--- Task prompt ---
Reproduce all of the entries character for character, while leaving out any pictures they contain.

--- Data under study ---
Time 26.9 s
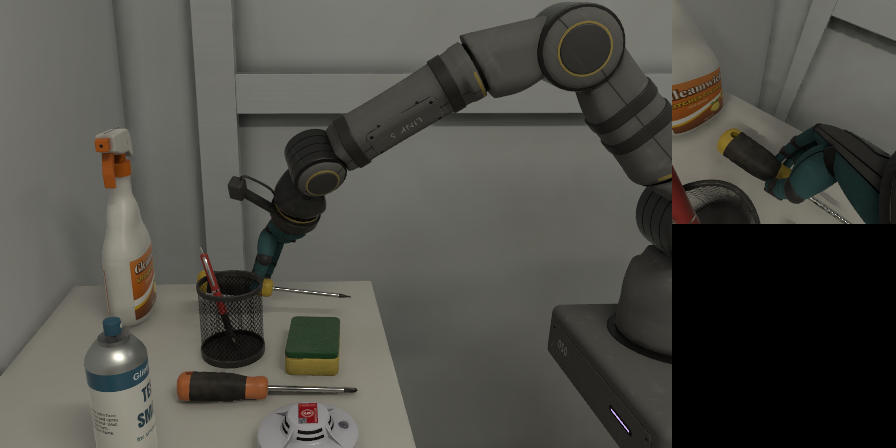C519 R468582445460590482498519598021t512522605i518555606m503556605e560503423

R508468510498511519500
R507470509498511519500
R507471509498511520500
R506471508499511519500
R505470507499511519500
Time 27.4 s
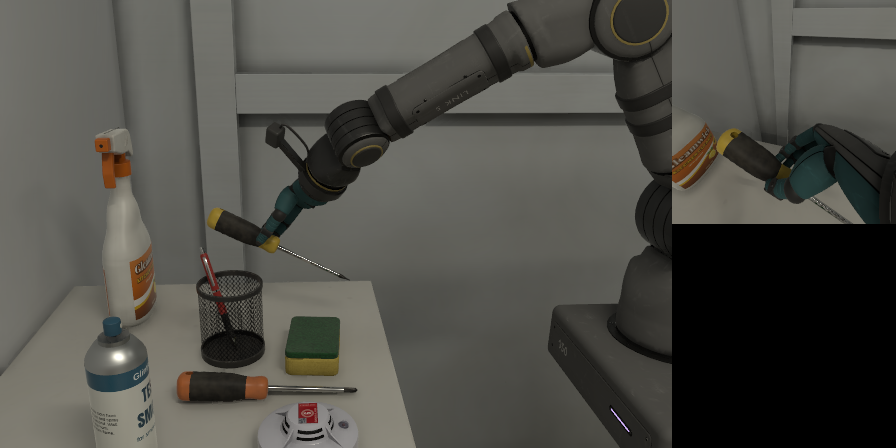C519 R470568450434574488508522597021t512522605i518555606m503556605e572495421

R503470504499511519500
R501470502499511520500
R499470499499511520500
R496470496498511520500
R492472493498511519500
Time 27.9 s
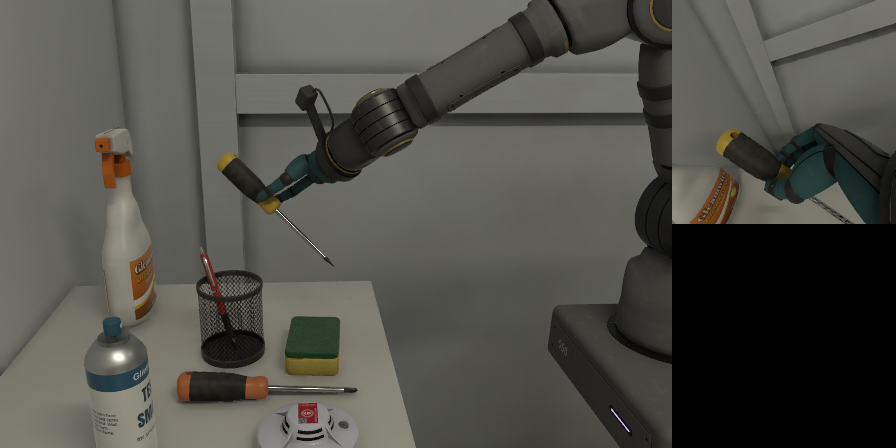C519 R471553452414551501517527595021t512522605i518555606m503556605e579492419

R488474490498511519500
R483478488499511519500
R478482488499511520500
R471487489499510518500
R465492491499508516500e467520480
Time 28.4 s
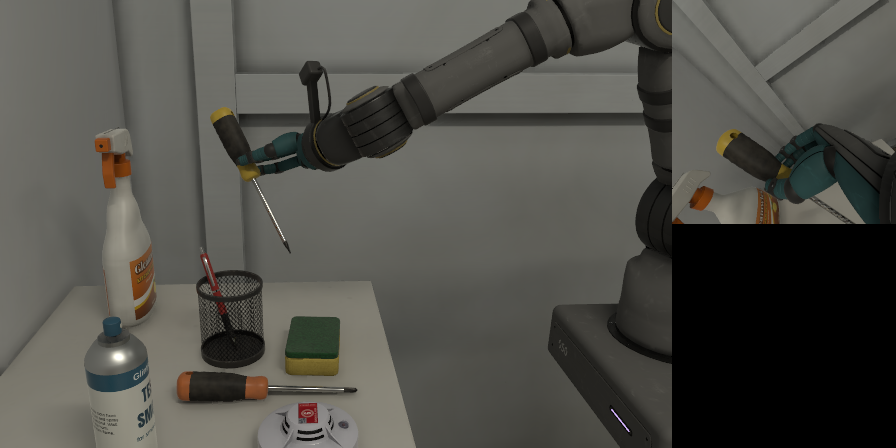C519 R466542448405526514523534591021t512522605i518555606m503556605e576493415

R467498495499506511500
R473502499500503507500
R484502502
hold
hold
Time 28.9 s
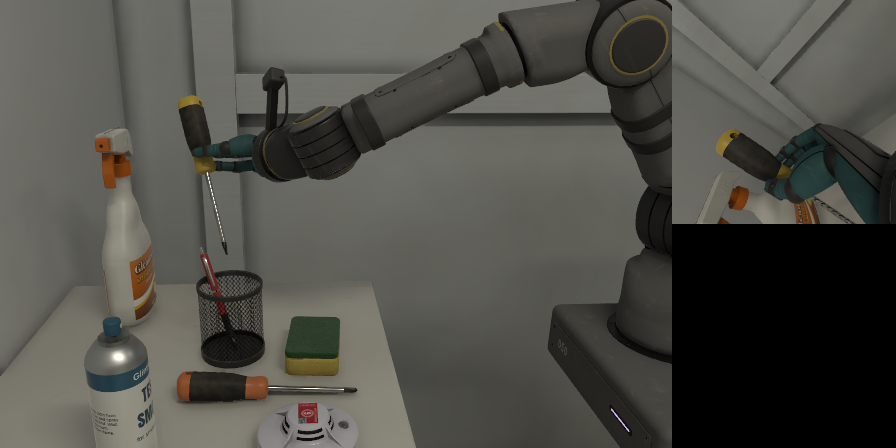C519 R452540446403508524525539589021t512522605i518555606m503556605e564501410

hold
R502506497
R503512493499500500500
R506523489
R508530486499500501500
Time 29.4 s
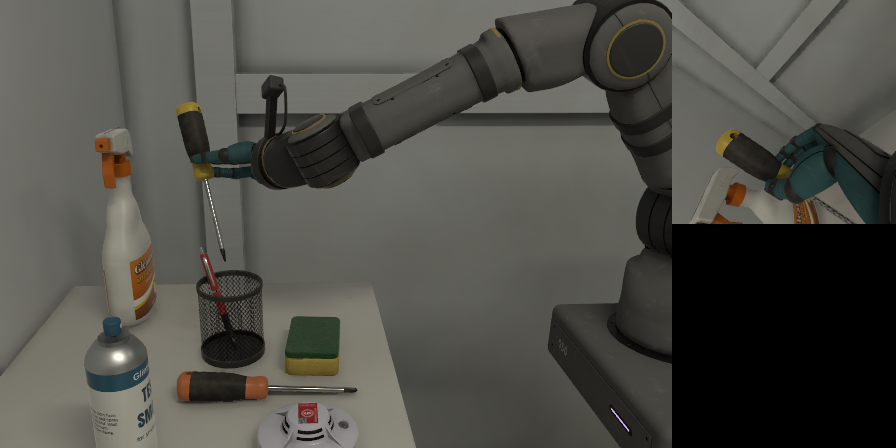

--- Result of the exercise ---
Time 26.9 s
C519 R468582445460590482498519598021t512522605i518555606m503556605e560503423

R508468510498511519500
R507470509498511519500
R507471509498511520500
R506471508499511519500
R505470507499511519500
Time 27.4 s
C519 R470568450434574488508522597021t512522605i518555606m503556605e572495421

R503470504499511519500
R501470502499511520500
R499470499499511520500
R496470496498511520500
R492472493498511519500
Time 27.9 s
C519 R471553452414551501517527595021t512522605i518555606m503556605e579492419

R488474490498511519500
R483478488499511519500
R478482488499511520500
R471487489499510518500
R465492491499508516500e467520480
Time 28.4 s
C519 R466542448405526514523534591021t512522605i518555606m503556605e576493415

R467498495499506511500
R473502499500503507500
R484502502
hold
hold
Time 28.9 s
C519 R452540446403508524525539589021t512522605i518555606m503556605e564501410

hold
R502506497
R503512493499500500500
R506523489
R508530486499500501500
Time 29.4 s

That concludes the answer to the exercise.